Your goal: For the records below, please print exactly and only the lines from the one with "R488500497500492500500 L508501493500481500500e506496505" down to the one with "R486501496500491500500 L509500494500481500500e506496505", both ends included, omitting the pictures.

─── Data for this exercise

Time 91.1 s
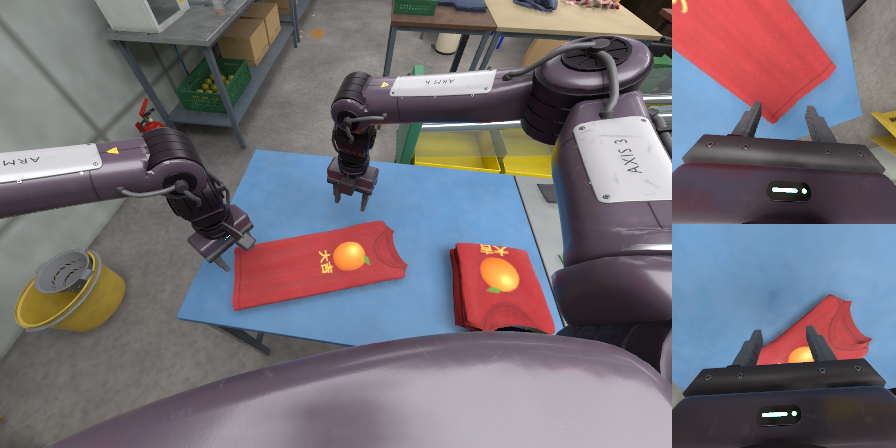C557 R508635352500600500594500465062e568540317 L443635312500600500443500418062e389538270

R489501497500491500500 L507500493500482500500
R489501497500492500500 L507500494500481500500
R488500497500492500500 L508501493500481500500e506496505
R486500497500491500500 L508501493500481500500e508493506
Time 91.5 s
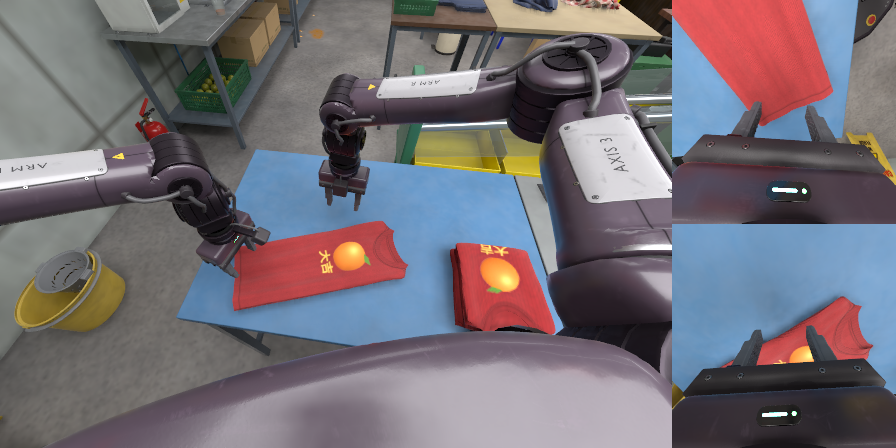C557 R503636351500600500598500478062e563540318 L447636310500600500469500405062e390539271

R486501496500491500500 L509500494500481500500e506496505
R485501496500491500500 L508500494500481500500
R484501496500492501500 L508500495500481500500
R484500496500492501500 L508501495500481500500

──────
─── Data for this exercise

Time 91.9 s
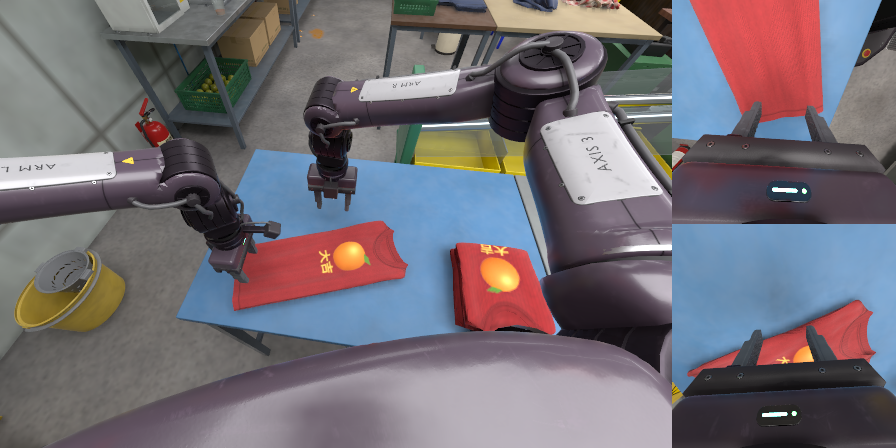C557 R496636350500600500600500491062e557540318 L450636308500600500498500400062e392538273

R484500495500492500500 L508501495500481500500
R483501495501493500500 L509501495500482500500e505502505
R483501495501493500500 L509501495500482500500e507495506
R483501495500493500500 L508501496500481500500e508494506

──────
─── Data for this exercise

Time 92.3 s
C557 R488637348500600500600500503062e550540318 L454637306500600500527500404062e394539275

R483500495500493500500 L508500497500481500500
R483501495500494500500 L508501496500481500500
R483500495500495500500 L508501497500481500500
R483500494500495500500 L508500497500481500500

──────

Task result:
R488500497500492500500 L508501493500481500500e506496505
R486500497500491500500 L508501493500481500500e508493506
Time 91.5 s
C557 R503636351500600500598500478062e563540318 L447636310500600500469500405062e390539271

R486501496500491500500 L509500494500481500500e506496505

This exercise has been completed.